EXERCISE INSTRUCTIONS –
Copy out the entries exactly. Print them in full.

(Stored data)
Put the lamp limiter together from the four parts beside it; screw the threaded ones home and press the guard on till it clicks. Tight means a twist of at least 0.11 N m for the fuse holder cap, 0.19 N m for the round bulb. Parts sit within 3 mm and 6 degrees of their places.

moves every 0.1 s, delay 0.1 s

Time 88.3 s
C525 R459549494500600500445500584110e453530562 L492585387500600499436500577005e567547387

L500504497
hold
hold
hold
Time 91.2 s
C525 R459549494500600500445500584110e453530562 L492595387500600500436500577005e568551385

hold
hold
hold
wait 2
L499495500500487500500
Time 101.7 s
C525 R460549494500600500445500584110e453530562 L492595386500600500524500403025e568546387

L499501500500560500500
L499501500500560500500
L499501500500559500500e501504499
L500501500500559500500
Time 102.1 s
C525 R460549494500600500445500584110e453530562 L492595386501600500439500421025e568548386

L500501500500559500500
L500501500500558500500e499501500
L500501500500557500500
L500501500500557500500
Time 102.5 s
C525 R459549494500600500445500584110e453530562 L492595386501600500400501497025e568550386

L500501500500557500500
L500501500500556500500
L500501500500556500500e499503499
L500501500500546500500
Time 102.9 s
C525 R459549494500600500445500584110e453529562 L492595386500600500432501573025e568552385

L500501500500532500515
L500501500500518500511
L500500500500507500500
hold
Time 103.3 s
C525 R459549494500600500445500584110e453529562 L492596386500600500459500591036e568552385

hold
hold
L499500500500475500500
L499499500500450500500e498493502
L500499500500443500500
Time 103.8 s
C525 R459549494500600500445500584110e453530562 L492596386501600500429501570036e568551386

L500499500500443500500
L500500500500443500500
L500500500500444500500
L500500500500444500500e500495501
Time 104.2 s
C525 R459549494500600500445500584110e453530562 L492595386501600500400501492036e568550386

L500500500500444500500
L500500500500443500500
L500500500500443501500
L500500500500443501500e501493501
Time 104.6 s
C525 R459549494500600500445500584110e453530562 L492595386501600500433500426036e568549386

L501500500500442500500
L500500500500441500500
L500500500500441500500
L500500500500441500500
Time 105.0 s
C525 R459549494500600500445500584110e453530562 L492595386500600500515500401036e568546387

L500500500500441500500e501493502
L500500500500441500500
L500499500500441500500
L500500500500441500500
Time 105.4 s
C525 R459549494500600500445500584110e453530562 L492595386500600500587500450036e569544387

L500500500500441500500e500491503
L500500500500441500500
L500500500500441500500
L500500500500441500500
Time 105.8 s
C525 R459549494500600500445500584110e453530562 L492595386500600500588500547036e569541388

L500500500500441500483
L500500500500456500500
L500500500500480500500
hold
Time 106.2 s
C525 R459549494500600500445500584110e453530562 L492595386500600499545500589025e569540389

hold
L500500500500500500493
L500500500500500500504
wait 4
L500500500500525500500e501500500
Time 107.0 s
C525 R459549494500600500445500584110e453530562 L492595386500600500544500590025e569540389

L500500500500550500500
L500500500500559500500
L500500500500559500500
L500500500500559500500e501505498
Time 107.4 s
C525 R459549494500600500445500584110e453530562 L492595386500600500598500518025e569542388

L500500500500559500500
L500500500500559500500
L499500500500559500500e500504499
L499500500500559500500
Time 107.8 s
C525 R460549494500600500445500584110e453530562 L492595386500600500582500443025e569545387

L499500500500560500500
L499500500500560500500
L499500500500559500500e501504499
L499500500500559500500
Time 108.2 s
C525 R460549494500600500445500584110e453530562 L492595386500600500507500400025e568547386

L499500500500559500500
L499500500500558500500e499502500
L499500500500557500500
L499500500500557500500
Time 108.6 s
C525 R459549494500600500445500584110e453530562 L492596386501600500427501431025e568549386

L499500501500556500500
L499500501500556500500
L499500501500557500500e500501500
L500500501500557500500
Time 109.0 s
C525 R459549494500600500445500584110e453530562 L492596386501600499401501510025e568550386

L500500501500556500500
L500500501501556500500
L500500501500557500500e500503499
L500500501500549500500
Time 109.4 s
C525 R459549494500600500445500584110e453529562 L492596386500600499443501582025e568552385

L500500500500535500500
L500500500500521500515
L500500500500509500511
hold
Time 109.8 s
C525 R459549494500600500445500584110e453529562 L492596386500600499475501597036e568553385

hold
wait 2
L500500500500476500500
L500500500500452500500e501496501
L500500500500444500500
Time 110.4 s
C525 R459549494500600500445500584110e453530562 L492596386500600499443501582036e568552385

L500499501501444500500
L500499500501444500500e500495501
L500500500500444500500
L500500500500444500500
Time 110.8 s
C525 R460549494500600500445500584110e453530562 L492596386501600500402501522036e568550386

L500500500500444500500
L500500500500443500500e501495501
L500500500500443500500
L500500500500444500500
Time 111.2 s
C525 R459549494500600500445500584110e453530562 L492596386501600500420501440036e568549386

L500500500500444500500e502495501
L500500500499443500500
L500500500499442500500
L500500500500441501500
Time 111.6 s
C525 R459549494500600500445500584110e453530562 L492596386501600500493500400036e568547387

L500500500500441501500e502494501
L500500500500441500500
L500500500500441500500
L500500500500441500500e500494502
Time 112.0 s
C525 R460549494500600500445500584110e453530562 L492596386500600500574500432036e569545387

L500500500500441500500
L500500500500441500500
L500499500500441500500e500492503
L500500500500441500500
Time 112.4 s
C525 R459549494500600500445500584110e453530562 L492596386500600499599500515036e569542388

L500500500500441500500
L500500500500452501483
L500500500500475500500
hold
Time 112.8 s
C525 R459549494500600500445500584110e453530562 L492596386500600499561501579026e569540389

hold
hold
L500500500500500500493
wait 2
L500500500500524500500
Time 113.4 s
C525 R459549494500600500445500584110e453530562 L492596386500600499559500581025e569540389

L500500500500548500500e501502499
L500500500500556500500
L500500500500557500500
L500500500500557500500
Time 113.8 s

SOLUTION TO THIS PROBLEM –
Put the lamp limiter together from the four parts beside it; screw the threaded ones home and press the guard on till it clicks. Tight means a twist of at least 0.11 N m for the fuse holder cap, 0.19 N m for the round bulb. Parts sit within 3 mm and 6 degrees of their places.

moves every 0.1 s, delay 0.1 s

Time 88.3 s
C525 R459549494500600500445500584110e453530562 L492585387500600499436500577005e567547387

L500504497
hold
hold
hold
Time 91.2 s
C525 R459549494500600500445500584110e453530562 L492595387500600500436500577005e568551385

hold
hold
hold
wait 2
L499495500500487500500
Time 101.7 s
C525 R460549494500600500445500584110e453530562 L492595386500600500524500403025e568546387

L499501500500560500500
L499501500500560500500
L499501500500559500500e501504499
L500501500500559500500
Time 102.1 s
C525 R460549494500600500445500584110e453530562 L492595386501600500439500421025e568548386

L500501500500559500500
L500501500500558500500e499501500
L500501500500557500500
L500501500500557500500
Time 102.5 s
C525 R459549494500600500445500584110e453530562 L492595386501600500400501497025e568550386

L500501500500557500500
L500501500500556500500
L500501500500556500500e499503499
L500501500500546500500
Time 102.9 s
C525 R459549494500600500445500584110e453529562 L492595386500600500432501573025e568552385

L500501500500532500515
L500501500500518500511
L500500500500507500500
hold
Time 103.3 s
C525 R459549494500600500445500584110e453529562 L492596386500600500459500591036e568552385

hold
hold
L499500500500475500500
L499499500500450500500e498493502
L500499500500443500500
Time 103.8 s
C525 R459549494500600500445500584110e453530562 L492596386501600500429501570036e568551386

L500499500500443500500
L500500500500443500500
L500500500500444500500
L500500500500444500500e500495501
Time 104.2 s
C525 R459549494500600500445500584110e453530562 L492595386501600500400501492036e568550386

L500500500500444500500
L500500500500443500500
L500500500500443501500
L500500500500443501500e501493501
Time 104.6 s
C525 R459549494500600500445500584110e453530562 L492595386501600500433500426036e568549386

L501500500500442500500
L500500500500441500500
L500500500500441500500
L500500500500441500500
Time 105.0 s
C525 R459549494500600500445500584110e453530562 L492595386500600500515500401036e568546387

L500500500500441500500e501493502
L500500500500441500500
L500499500500441500500
L500500500500441500500
Time 105.4 s
C525 R459549494500600500445500584110e453530562 L492595386500600500587500450036e569544387

L500500500500441500500e500491503
L500500500500441500500
L500500500500441500500
L500500500500441500500
Time 105.8 s
C525 R459549494500600500445500584110e453530562 L492595386500600500588500547036e569541388

L500500500500441500483
L500500500500456500500
L500500500500480500500
hold
Time 106.2 s
C525 R459549494500600500445500584110e453530562 L492595386500600499545500589025e569540389

hold
L500500500500500500493
L500500500500500500504
wait 4
L500500500500525500500e501500500
Time 107.0 s
C525 R459549494500600500445500584110e453530562 L492595386500600500544500590025e569540389

L500500500500550500500
L500500500500559500500
L500500500500559500500
L500500500500559500500e501505498
Time 107.4 s
C525 R459549494500600500445500584110e453530562 L492595386500600500598500518025e569542388

L500500500500559500500
L500500500500559500500
L499500500500559500500e500504499
L499500500500559500500
Time 107.8 s
C525 R460549494500600500445500584110e453530562 L492595386500600500582500443025e569545387

L499500500500560500500
L499500500500560500500
L499500500500559500500e501504499
L499500500500559500500
Time 108.2 s
C525 R460549494500600500445500584110e453530562 L492595386500600500507500400025e568547386

L499500500500559500500
L499500500500558500500e499502500
L499500500500557500500
L499500500500557500500
Time 108.6 s
C525 R459549494500600500445500584110e453530562 L492596386501600500427501431025e568549386

L499500501500556500500
L499500501500556500500
L499500501500557500500e500501500
L500500501500557500500
Time 109.0 s
C525 R459549494500600500445500584110e453530562 L492596386501600499401501510025e568550386

L500500501500556500500
L500500501501556500500
L500500501500557500500e500503499
L500500501500549500500
Time 109.4 s
C525 R459549494500600500445500584110e453529562 L492596386500600499443501582025e568552385

L500500500500535500500
L500500500500521500515
L500500500500509500511
hold
Time 109.8 s
C525 R459549494500600500445500584110e453529562 L492596386500600499475501597036e568553385

hold
wait 2
L500500500500476500500
L500500500500452500500e501496501
L500500500500444500500
Time 110.4 s
C525 R459549494500600500445500584110e453530562 L492596386500600499443501582036e568552385

L500499501501444500500
L500499500501444500500e500495501
L500500500500444500500
L500500500500444500500
Time 110.8 s
C525 R460549494500600500445500584110e453530562 L492596386501600500402501522036e568550386

L500500500500444500500
L500500500500443500500e501495501
L500500500500443500500
L500500500500444500500
Time 111.2 s
C525 R459549494500600500445500584110e453530562 L492596386501600500420501440036e568549386

L500500500500444500500e502495501
L500500500499443500500
L500500500499442500500
L500500500500441501500
Time 111.6 s
C525 R459549494500600500445500584110e453530562 L492596386501600500493500400036e568547387

L500500500500441501500e502494501
L500500500500441500500
L500500500500441500500
L500500500500441500500e500494502
Time 112.0 s
C525 R460549494500600500445500584110e453530562 L492596386500600500574500432036e569545387

L500500500500441500500
L500500500500441500500
L500499500500441500500e500492503
L500500500500441500500
Time 112.4 s
C525 R459549494500600500445500584110e453530562 L492596386500600499599500515036e569542388

L500500500500441500500
L500500500500452501483
L500500500500475500500
hold
Time 112.8 s
C525 R459549494500600500445500584110e453530562 L492596386500600499561501579026e569540389

hold
hold
L500500500500500500493
wait 2
L500500500500524500500
Time 113.4 s
C525 R459549494500600500445500584110e453530562 L492596386500600499559500581025e569540389

L500500500500548500500e501502499
L500500500500556500500
L500500500500557500500
L500500500500557500500
Time 113.8 s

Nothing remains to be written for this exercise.